Mean-Variance Portfolio Optimization on Islamic Stocks by Using Non Constant Mean and Volatility Models and Genetic Algorithm
Author(s) -
Endang Soeryana Hasbullah,
Nurfadhlina bt Abdul Halim,
Sukono Sukono,
Adam Sukma Putra,
Abdul Talib Bon
Publication year - 2018
Publication title -
international journal of engineering and technology
Language(s) - English
Resource type - Journals
ISSN - 2227-524X
DOI - 10.14419/ijet.v7i3.20.19274
Subject(s) - portfolio optimization , portfolio , volatility (finance) , econometrics , heteroscedasticity , autoregressive conditional heteroskedasticity , rate of return on a portfolio , post modern portfolio theory , economics , stock market , financial economics , mathematics , replicating portfolio , paleontology , horse , biology
The risk in stock market has taken an sinificant issue in investment of stock market, including Investment in some Islamic stocks. In order to minimize the level of risk, investors usually forming an investment portfolio.

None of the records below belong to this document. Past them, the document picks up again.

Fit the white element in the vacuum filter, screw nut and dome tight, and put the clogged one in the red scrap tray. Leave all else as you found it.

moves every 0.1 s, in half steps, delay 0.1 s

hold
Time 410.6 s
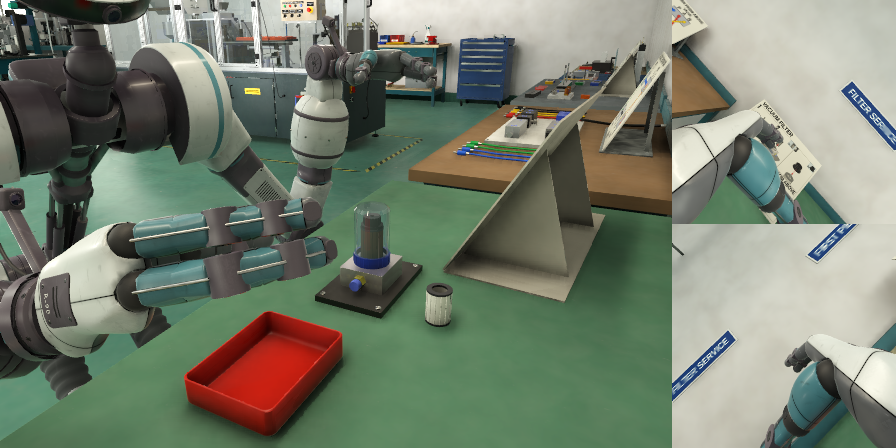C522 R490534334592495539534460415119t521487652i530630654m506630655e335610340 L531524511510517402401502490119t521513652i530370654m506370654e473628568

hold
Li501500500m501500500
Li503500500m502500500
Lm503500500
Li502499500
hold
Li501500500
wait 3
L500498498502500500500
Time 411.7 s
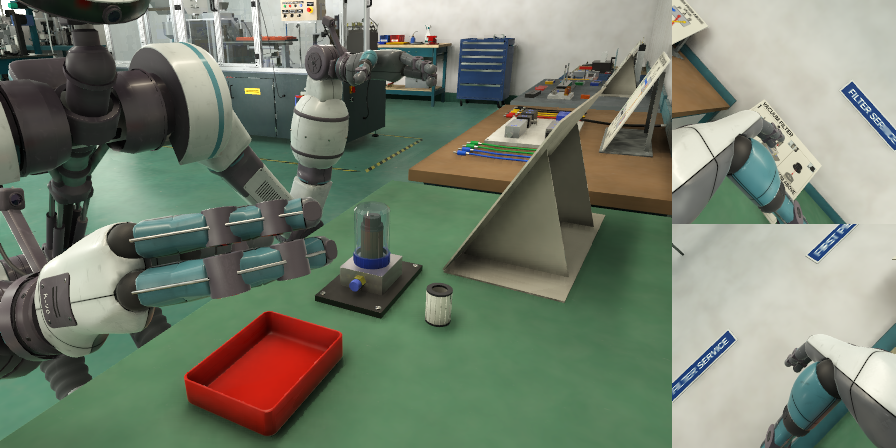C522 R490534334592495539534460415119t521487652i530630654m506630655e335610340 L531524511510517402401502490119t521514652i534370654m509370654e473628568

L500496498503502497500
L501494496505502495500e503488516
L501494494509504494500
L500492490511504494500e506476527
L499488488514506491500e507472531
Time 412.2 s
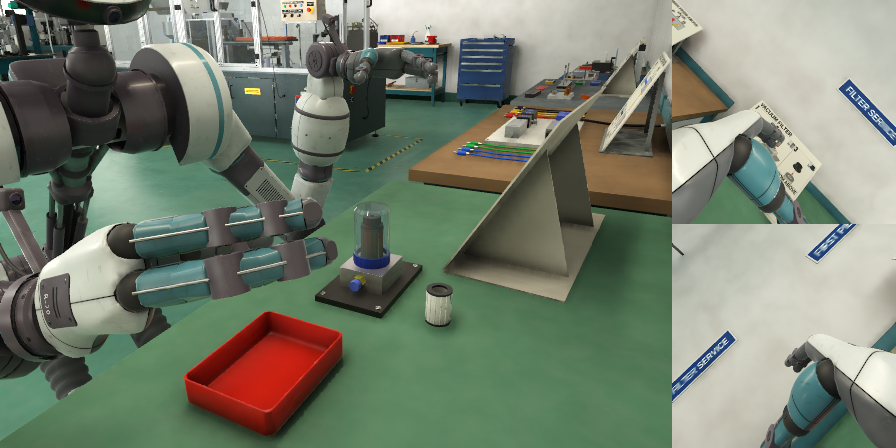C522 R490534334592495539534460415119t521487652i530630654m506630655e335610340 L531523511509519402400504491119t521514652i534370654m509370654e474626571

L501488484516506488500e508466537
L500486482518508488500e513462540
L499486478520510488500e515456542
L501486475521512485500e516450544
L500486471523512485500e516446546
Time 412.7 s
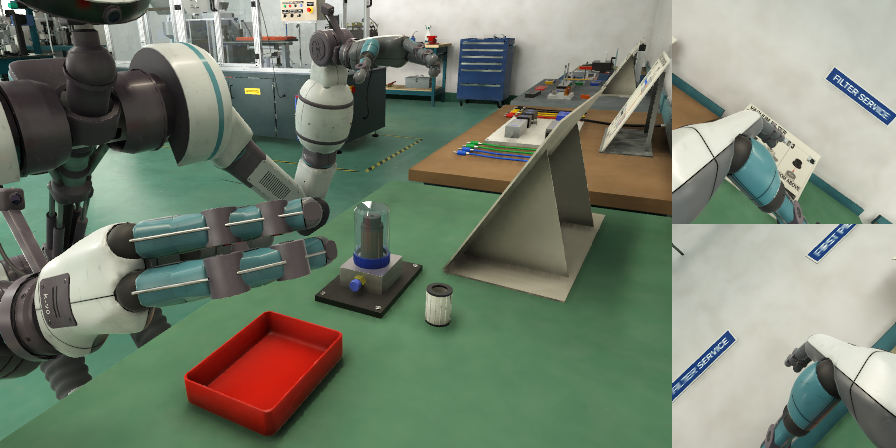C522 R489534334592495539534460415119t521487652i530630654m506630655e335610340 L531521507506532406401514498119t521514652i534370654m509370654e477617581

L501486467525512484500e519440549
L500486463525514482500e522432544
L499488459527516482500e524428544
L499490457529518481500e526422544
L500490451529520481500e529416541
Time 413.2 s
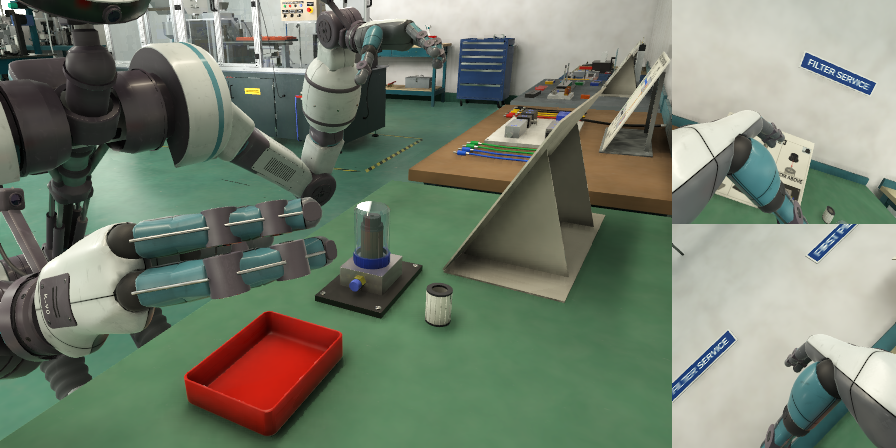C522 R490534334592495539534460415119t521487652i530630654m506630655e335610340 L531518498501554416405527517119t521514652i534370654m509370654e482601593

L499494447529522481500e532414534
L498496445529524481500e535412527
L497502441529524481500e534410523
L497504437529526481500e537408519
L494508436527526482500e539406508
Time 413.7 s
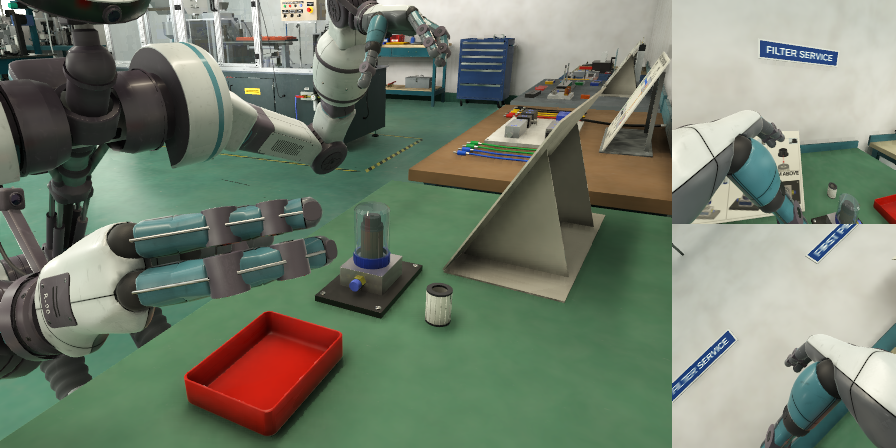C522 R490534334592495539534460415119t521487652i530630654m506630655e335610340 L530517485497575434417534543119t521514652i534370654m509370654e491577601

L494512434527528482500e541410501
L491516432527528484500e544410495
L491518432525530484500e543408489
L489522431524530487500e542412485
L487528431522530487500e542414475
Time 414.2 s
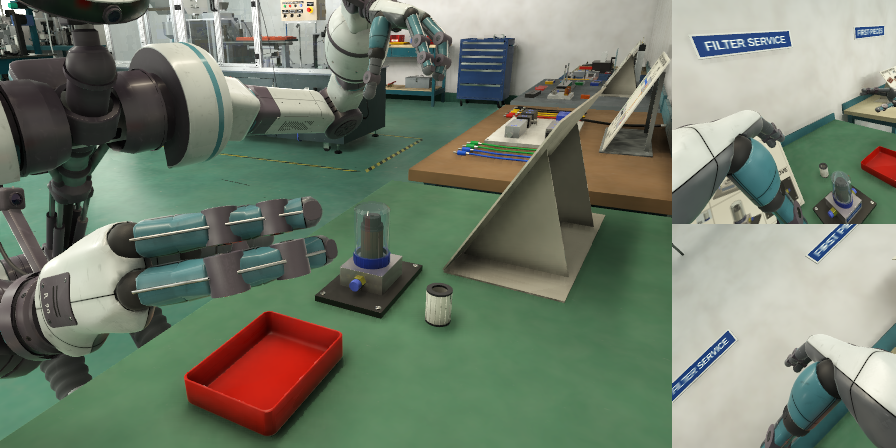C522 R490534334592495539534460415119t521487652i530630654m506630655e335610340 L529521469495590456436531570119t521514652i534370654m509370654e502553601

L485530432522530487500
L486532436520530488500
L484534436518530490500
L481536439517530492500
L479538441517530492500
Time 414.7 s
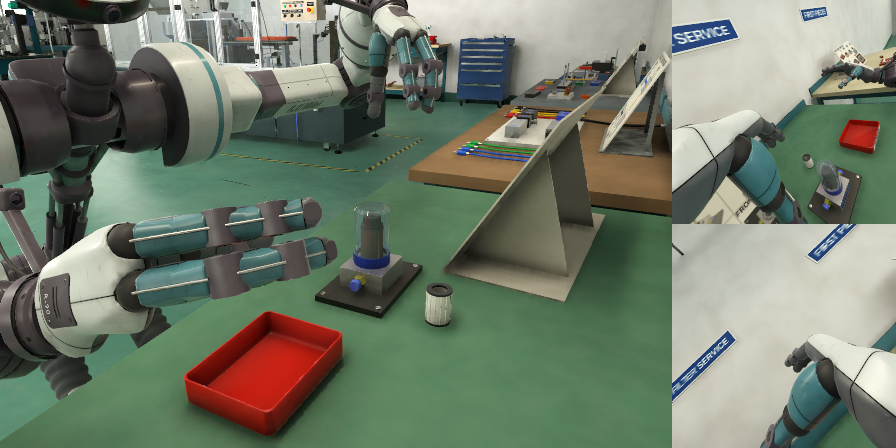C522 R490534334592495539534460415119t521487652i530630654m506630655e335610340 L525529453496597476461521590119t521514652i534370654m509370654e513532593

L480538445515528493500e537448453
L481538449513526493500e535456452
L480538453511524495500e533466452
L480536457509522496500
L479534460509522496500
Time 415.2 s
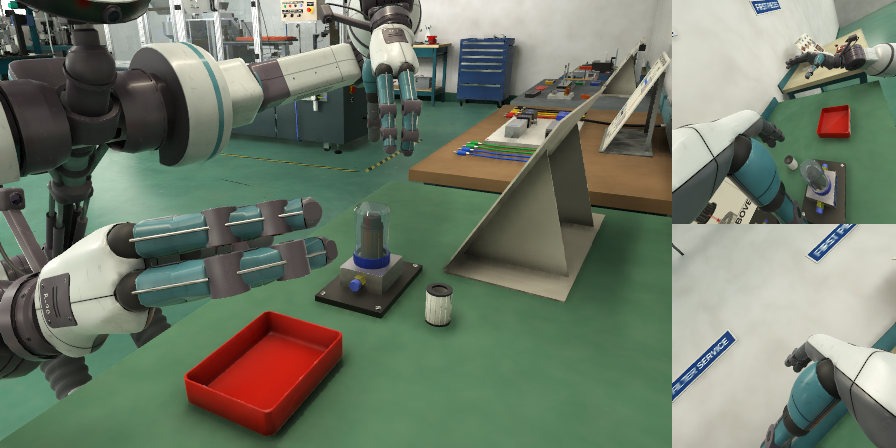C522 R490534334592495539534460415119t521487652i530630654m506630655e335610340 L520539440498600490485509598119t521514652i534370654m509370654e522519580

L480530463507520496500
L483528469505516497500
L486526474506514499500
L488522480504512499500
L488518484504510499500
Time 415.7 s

Establishment of a portfolio consisting of several Islamic stocks are intended to get the optimal composition of the investment portfolio. This paper discussed about optimizing investment portfolio of Mean-Variance to Islamic stocks by using mean and volatility is not constant approaches. Non constant mean analyzed using models Autoregressive Moving Average (ARMA), while non constant volatility models are analyzed using the Generalized Autoregressive Conditional heteroscedastic (GARCH). Optimization process is performed by using the Lagrangian multiplier technique followed by the Genetic Algorithm (GA). The expected result is to get the proportion of investment in each Islamic stock analyzed. Based on the result, we got that GA give a proportion of portfolio optimum selection with the best expected return. However, The GA has more potential candidate of solution that give the investor an alternative of their optimum portfolio selection. in this paper, we only present the best solution which has the highest fitness to the model.